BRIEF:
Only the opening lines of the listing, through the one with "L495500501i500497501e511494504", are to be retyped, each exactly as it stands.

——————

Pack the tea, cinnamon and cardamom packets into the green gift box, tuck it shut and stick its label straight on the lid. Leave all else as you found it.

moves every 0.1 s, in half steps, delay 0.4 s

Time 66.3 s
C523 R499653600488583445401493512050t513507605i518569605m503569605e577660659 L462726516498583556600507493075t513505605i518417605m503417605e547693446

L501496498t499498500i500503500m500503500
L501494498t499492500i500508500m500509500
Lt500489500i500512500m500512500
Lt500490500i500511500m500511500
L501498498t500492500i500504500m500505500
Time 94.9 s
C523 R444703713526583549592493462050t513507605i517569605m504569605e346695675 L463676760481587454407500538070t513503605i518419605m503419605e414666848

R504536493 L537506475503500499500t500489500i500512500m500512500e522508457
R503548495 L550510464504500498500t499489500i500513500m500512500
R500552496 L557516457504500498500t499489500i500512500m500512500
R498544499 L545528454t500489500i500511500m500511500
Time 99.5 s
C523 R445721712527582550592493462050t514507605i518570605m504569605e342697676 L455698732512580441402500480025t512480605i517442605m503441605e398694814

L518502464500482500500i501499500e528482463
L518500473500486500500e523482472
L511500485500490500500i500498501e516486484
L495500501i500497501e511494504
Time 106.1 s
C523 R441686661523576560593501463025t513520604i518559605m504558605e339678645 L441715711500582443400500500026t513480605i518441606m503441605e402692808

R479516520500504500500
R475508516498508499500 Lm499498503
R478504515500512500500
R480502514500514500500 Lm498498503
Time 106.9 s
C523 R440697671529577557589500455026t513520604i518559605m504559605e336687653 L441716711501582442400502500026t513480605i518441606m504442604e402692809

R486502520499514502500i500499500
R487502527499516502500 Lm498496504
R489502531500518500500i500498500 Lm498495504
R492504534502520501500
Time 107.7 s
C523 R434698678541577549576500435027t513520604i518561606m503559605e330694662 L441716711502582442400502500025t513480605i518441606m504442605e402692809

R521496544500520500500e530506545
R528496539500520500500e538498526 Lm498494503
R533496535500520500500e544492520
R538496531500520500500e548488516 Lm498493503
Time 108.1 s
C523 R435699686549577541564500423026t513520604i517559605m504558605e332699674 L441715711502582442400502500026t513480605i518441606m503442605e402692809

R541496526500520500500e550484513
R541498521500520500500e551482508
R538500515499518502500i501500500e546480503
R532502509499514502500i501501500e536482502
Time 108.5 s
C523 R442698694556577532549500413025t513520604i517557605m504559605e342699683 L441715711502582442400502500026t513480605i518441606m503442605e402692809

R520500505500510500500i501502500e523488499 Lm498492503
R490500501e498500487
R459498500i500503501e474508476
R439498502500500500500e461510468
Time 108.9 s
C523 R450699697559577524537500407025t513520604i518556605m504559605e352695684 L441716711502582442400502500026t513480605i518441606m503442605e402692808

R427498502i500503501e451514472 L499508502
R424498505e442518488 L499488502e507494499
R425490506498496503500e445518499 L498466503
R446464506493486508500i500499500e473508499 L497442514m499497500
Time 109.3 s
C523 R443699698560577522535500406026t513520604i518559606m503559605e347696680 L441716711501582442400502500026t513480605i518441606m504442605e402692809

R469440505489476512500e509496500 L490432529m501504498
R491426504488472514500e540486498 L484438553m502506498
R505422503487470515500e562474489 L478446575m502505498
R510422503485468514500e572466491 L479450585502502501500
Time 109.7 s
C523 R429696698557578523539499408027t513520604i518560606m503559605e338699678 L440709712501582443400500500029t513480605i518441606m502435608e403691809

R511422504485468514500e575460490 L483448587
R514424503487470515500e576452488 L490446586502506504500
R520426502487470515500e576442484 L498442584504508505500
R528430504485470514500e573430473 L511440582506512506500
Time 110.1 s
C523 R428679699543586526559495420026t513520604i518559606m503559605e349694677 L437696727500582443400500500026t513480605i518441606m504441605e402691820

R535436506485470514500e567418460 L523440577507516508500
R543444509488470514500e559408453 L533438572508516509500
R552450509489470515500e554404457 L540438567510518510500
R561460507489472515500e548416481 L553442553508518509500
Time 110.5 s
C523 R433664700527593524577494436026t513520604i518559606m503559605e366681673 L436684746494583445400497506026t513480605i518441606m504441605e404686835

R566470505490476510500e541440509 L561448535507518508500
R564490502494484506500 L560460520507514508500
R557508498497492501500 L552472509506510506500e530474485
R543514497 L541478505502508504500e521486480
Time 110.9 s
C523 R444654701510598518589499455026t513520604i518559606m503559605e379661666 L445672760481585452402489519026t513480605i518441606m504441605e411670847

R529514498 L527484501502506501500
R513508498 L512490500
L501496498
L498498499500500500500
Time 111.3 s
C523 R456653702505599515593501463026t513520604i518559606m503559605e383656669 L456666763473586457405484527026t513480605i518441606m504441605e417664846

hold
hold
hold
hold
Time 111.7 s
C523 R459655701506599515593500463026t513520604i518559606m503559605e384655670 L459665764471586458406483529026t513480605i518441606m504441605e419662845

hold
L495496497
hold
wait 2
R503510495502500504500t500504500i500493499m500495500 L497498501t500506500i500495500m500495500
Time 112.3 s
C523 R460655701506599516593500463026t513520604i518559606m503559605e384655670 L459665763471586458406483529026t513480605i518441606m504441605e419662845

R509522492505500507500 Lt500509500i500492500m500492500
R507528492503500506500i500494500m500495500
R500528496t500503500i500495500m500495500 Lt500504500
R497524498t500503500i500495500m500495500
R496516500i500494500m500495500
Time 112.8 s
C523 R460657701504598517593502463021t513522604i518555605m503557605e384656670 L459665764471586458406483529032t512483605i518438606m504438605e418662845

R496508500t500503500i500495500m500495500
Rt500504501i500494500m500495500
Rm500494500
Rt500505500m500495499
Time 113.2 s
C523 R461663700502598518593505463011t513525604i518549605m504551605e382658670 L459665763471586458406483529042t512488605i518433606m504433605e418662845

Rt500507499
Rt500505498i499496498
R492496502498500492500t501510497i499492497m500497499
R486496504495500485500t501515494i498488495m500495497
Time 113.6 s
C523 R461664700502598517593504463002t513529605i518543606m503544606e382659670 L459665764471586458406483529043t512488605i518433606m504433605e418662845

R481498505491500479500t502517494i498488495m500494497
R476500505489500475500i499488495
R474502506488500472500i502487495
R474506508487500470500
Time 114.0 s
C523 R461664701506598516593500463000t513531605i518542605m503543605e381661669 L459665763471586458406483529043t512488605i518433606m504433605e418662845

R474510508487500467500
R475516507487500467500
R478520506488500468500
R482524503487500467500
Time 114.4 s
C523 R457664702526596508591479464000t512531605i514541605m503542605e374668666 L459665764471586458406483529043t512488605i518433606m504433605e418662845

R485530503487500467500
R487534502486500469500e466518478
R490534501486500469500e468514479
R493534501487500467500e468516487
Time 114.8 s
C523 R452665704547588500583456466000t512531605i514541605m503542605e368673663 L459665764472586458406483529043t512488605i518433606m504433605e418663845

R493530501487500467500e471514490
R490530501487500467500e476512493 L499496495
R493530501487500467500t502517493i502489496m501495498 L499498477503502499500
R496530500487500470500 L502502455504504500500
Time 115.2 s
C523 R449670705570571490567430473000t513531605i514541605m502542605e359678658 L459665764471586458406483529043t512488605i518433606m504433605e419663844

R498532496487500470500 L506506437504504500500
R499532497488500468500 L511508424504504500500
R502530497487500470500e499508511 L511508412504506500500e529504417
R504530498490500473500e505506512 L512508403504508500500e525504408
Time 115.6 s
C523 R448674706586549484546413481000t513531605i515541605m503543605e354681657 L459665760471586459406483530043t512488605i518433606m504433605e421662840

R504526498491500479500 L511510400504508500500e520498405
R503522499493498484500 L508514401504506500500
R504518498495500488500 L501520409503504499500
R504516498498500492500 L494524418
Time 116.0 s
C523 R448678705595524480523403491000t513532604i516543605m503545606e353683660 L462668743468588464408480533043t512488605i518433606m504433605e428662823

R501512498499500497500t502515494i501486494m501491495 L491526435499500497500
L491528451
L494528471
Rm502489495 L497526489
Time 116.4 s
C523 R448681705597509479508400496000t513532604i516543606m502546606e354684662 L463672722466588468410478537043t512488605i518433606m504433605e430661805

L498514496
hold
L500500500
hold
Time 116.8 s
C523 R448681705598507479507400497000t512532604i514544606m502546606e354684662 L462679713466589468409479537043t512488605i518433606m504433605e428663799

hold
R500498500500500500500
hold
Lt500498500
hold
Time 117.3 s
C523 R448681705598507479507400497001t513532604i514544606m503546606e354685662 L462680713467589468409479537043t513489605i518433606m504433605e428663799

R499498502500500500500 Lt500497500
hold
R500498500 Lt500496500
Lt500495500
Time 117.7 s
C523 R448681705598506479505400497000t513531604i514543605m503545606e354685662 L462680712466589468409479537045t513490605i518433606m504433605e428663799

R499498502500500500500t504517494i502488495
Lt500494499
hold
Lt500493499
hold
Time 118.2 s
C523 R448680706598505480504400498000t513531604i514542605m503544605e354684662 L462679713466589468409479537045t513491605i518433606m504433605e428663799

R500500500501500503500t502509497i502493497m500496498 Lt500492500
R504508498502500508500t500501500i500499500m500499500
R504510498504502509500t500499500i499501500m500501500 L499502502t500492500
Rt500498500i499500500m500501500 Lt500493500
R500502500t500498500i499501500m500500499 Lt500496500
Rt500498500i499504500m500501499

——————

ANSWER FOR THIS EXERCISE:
Pack the tea, cinnamon and cardamom packets into the green gift box, tuck it shut and stick its label straight on the lid. Leave all else as you found it.

moves every 0.1 s, in half steps, delay 0.4 s

Time 66.3 s
C523 R499653600488583445401493512050t513507605i518569605m503569605e577660659 L462726516498583556600507493075t513505605i518417605m503417605e547693446

L501496498t499498500i500503500m500503500
L501494498t499492500i500508500m500509500
Lt500489500i500512500m500512500
Lt500490500i500511500m500511500
L501498498t500492500i500504500m500505500
Time 94.9 s
C523 R444703713526583549592493462050t513507605i517569605m504569605e346695675 L463676760481587454407500538070t513503605i518419605m503419605e414666848

R504536493 L537506475503500499500t500489500i500512500m500512500e522508457
R503548495 L550510464504500498500t499489500i500513500m500512500
R500552496 L557516457504500498500t499489500i500512500m500512500
R498544499 L545528454t500489500i500511500m500511500
Time 99.5 s
C523 R445721712527582550592493462050t514507605i518570605m504569605e342697676 L455698732512580441402500480025t512480605i517442605m503441605e398694814

L518502464500482500500i501499500e528482463
L518500473500486500500e523482472
L511500485500490500500i500498501e516486484
L495500501i500497501e511494504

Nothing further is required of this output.